客家語 : ケ文政(ten33 vun55 zhin11)

 むかしむかし、中国にチラエイジュというテングがいました。
 このテングがはるばる海の上を飛んで来て、日本にやって来ました。
 そして、日本のテングに言いました。
「わが中国の国には偉い坊さんがたくさんいるが、われわれの自由にならぬ者は一人もいない。
 日本にも修行をつんだ偉い坊さんがいると聞いたので、わざわざやって来たのだ。
  一つその坊さんたちにあって腕比べをしたいと思うが、どうであろう」
  中国のテングは、偉そうな態度で言いました。
  日本のテングはその態度に腹を立てましたが、しかしそんなそぶりは見せず、丁寧な口調で言いました。

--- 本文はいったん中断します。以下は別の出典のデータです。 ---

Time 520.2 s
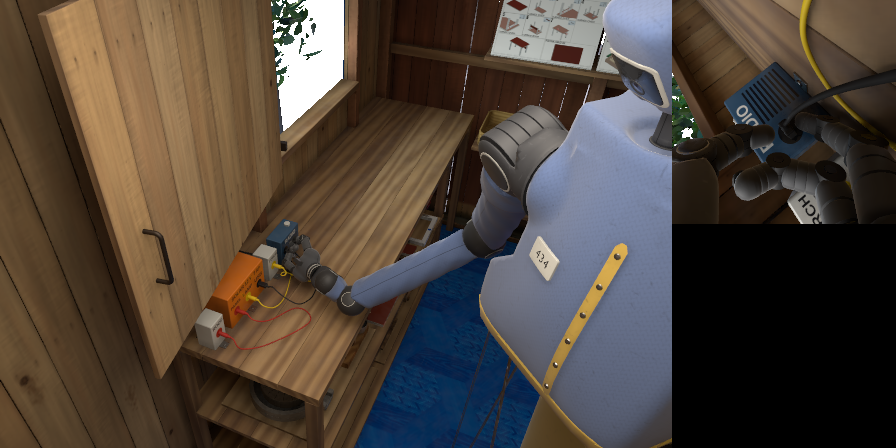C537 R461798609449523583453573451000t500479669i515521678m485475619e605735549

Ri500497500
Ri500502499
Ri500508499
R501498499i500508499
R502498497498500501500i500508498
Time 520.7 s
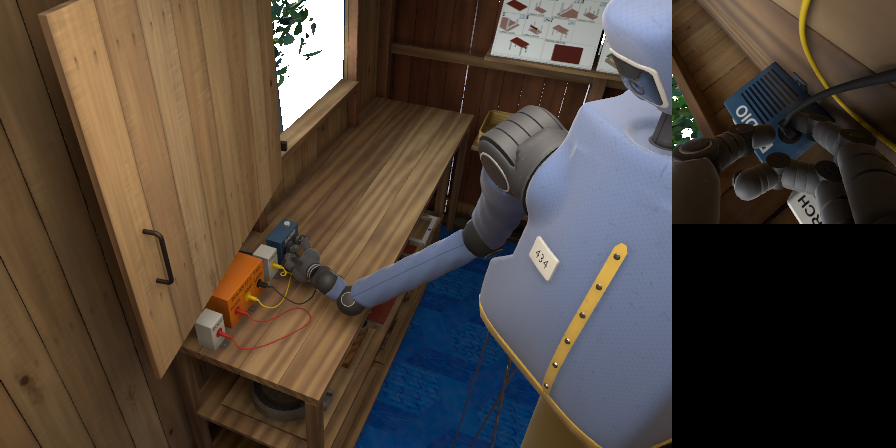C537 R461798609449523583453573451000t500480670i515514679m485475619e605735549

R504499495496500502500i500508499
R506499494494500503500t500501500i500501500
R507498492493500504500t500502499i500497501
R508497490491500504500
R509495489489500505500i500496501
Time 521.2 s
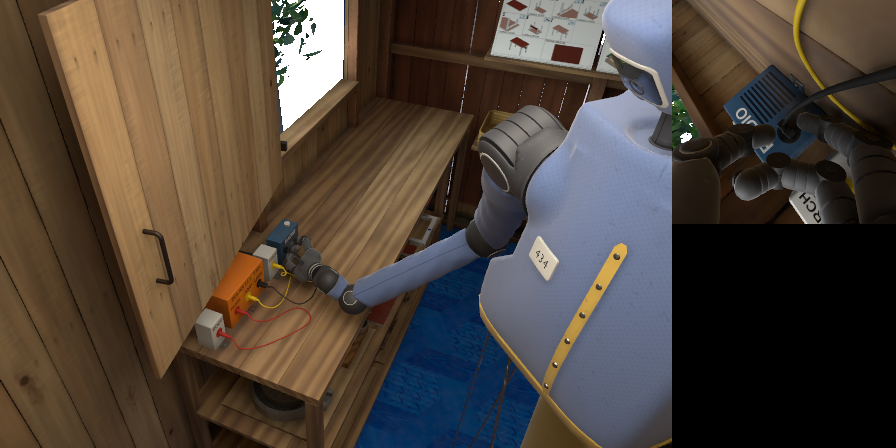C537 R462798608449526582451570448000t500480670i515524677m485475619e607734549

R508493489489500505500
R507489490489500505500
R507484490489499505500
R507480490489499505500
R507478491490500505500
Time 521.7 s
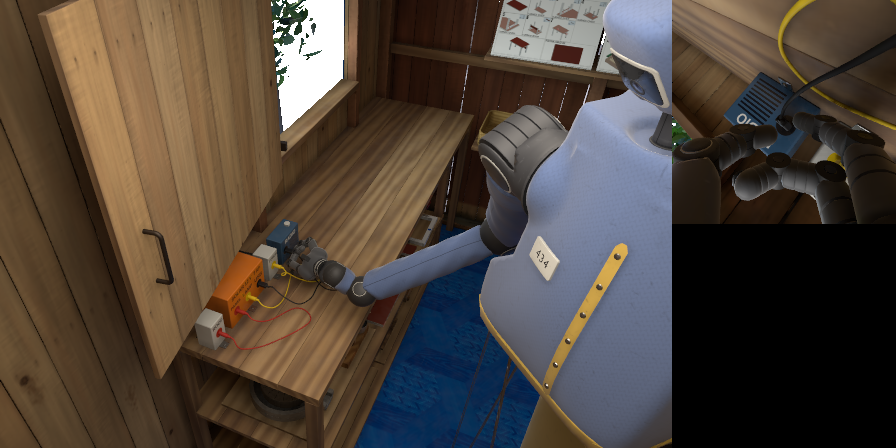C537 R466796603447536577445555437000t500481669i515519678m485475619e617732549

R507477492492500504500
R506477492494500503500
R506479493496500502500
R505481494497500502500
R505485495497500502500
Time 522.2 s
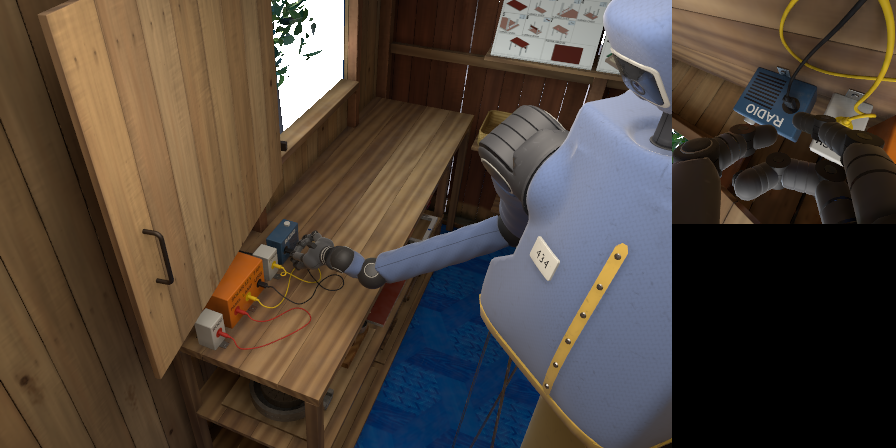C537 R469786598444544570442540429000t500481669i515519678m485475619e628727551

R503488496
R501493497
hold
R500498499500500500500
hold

「それは、それは。遠いところを、わざわざごくろうさまです」
  実は日本には、名僧、高僧と呼ばれる偉い坊さんがたくさんいて、テングたちよりも強いのです。
  そこでこの傲慢(ごうまん)な中国テングに、ギャフンと言わせてやろうと思ったのです。
「いや、この国の偉い坊さんといっても、あまり大した事はありません。
  我々でも、こらしめてやろうと思えばいつでも出来ます。
  しかし、せっかく遠い国から来られたのですから、適当な坊さんを、二、三人お教えしましょう。
 どうぞ、わたしと一緒においで下さい」
  そう言って日本のテングは、中国のテングを連れて比叡山(ひえいざん)にやって来ました。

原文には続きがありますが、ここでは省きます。